In terms of a more direct link to AM, vividness has previously been shown to positively scale with SAM-episodic but not SAM-semantic (Sheldon et al., 2016). This prompted authors to explore the divergent functional connectivity patterns associated with “perceptual” and “conceptual” trait mnemonics. Our own results indicate that vividness relates to SAM-episodic and SAM-semantic, as well as SAM-future and SAM-total. Recently Fan et al. (2020a) related SAM-episodic to age and cognitive function in a large sample of older adults and explained their findings in terms of memory strategies related to vividness. However, as reviewed above, such an interpretation is problematic given the low reliability of the SAM-semantic subscale, unclear distinction between SAM-episodic and SAM-semantic, and validity concerns raised by the findings reported here.

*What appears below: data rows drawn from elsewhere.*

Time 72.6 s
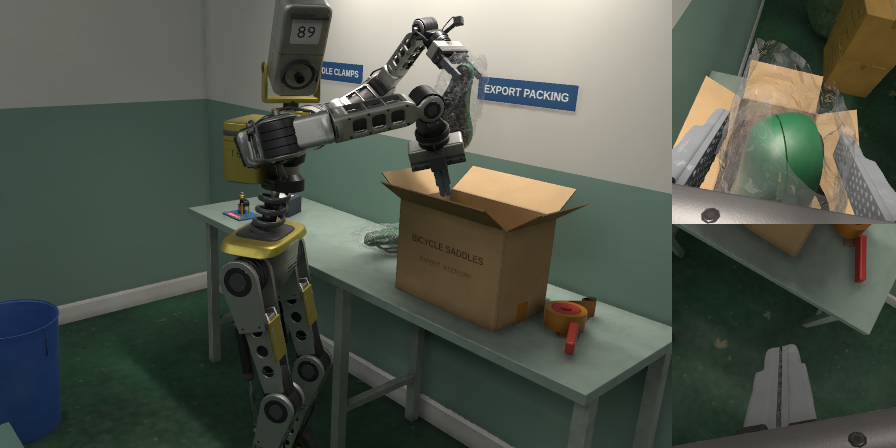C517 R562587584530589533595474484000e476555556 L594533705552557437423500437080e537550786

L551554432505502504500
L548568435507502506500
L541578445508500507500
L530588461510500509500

Self-perceived memory ability may not be a trait

There is little evidence to support that memory appraisal is a stable trait. Higher correlations between subjective and objective memory have been observed in older adults compared to younger adults (Parisi et al., 2012; Crumley et al., 2014), and are thought to be linked to higher education or greater insight into memory abilities (Zelinski et al., 2001; Crumley et al., 2014). While education was not related to the SAM in our results, these findings suggest that the correspondence between perceived and actual abilities is dynamic, rather than trait-like. Indeed, changes to subjective memory are more robustly predictive of changes to performance on memory tasks (Snitz et al., 2015). The updating of beliefs, which necessitates data from multiple time points, lays the foundation for the most predictive models of learning outcomes (e.g., Higashi et al., 2019) and plays an integral role in successful forecasting (Mellers et al., 2015). Although subjective memory is correlated with trait personality, if memory changes over time, it follows that self-perceived memory and mnemonics (Bouazzaoui et al., 2010) should change accordingly. Changes perceived as drastic, such as with subjective memory complaints, are extremely useful to detect cognitive impairment. Given the SAM’s ease of administration, researchers may learn more about individual differences in autobiographical mnemonics with data from multiple time points. A critical first step in this direction would be to determine test-retest reliability of the SAM in future psychometric assessments.

Scoring

The SAM is scored based on a multiple correspondence analysis used in the SAM’s conception. Here we replicated all results obtained with the multivariate weighting procedure using an easy-to-calculate average of the Likert scores (respecting reverse scoring). Recent work used similar average scores, which implies that the weighted scoring scheme may be unnecessary (Fan et al., 2020b). Proprietary scoring can impede the thorough examination needed for the SAM to provide meaningful insights into how the sense of remembering impacts cognition.

Conclusion

The SAM demonstrated reliability as a self-report measure of perceived recollective capacity. However, assessing psychometric validity in the measurement of this construct is challenging, and validation with observable memory performance is a matter of debate. Consistent with earlier reports, our findings suggest that SAM subscale scores may reflect phenomenological aspects of autobiographical recall, and vividness specifically. However, we observed the most robust associations between SAM scores and a measure of self-efficacy, suggesting that the SAM may more reliably index confidence in domain-general self-report abilities. Critically, our findings demonstrate that the SAM is not a psychometrically valid measure of trait mnemonics as assessed with widely used performance-based memory measures. Scores on SAM-episodic and SAM-semantic subscales should not be interpreted as independent or specific, which stands in contrast to how these constructs are considered under standard models of declarative memory. Based on our findings, and in agreement with previous research (Clark & Maguire, 2020), we urge caution in the use of the SAM as a measure of AM pending revision and further psychometric validation.